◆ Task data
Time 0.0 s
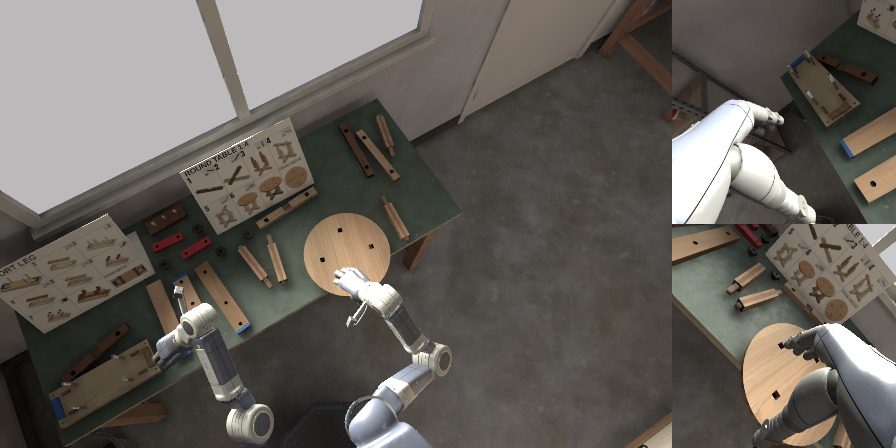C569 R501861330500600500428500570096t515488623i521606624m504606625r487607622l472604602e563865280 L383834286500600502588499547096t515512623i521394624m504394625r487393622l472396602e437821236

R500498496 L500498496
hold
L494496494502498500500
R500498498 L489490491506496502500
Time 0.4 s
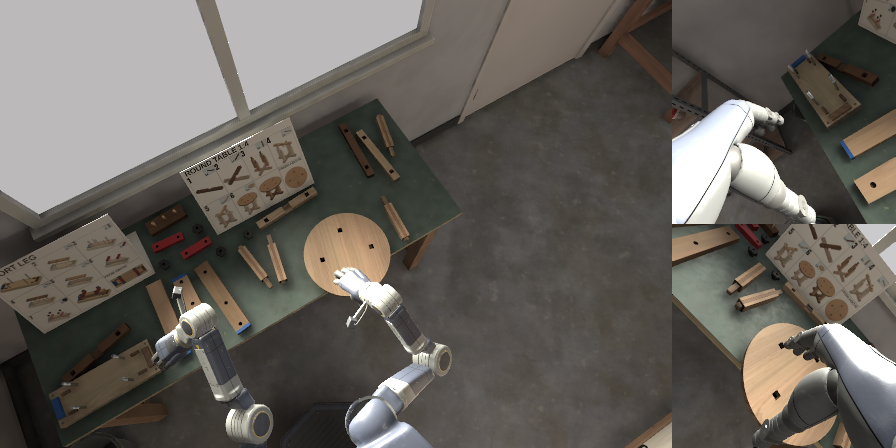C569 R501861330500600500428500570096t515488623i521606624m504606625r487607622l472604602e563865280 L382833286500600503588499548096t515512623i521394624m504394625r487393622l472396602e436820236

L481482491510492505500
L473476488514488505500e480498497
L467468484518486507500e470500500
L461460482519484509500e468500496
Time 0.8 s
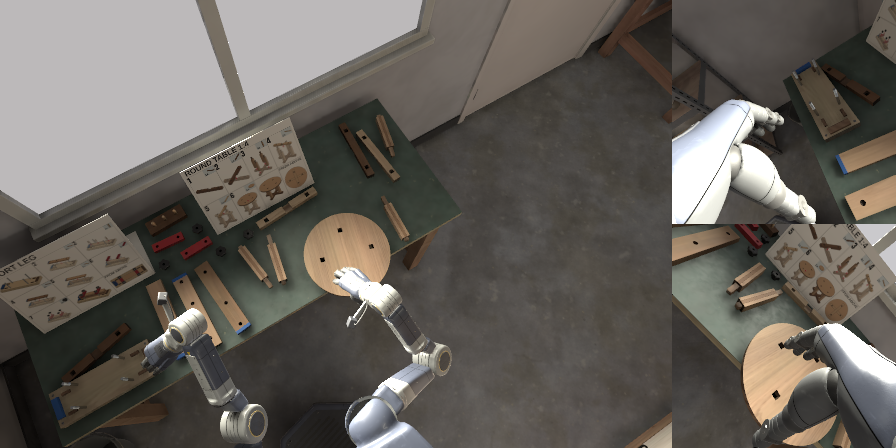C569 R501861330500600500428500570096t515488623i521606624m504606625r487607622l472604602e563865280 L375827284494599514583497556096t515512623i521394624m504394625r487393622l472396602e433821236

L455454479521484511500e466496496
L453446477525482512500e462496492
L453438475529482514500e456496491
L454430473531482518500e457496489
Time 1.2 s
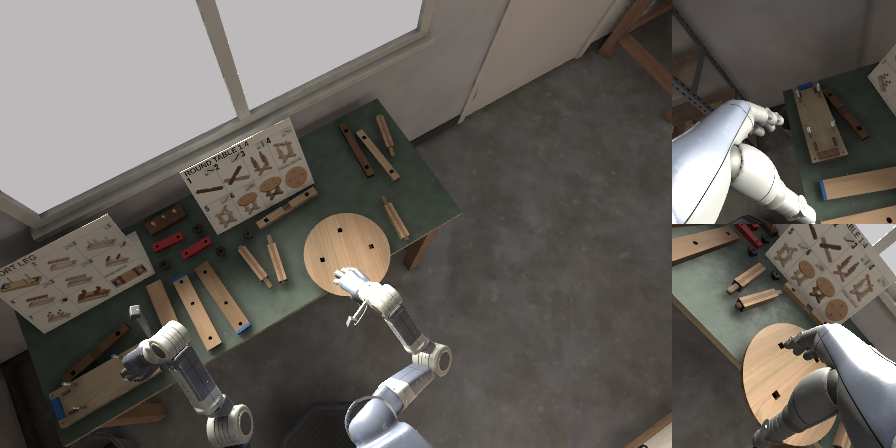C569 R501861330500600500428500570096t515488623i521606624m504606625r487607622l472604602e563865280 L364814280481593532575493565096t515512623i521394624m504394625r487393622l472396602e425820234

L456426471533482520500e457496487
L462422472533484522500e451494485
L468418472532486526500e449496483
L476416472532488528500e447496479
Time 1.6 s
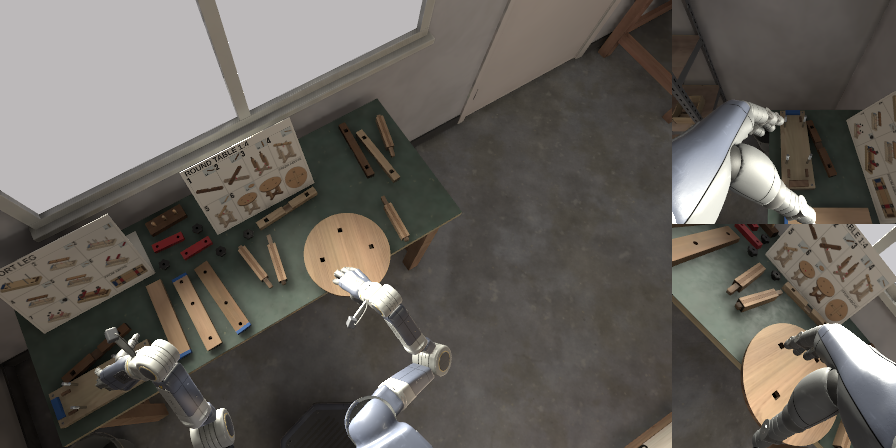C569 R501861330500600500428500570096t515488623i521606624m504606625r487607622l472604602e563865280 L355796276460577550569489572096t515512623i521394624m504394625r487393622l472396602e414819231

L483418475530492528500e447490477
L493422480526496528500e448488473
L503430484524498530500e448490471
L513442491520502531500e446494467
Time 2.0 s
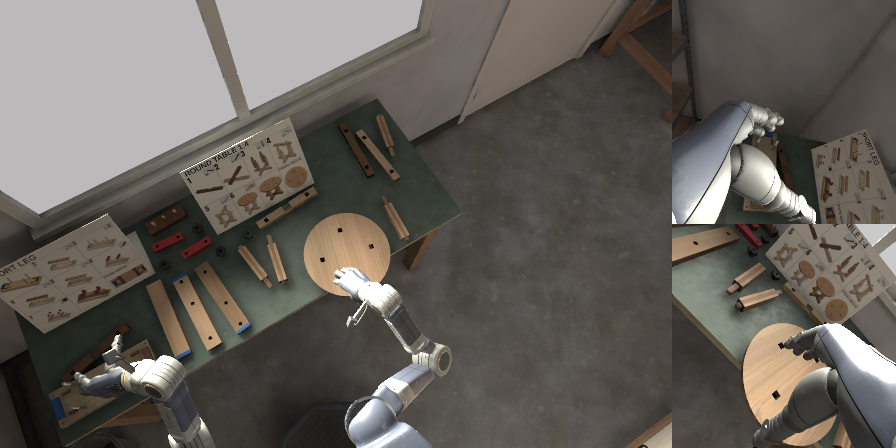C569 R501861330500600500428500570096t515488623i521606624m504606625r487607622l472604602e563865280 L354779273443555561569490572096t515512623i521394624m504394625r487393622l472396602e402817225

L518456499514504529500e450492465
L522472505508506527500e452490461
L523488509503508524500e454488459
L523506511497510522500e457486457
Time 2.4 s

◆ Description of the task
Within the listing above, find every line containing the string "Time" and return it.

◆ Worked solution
Time 0.0 s
Time 0.4 s
Time 0.8 s
Time 1.2 s
Time 1.6 s
Time 2.0 s
Time 2.4 s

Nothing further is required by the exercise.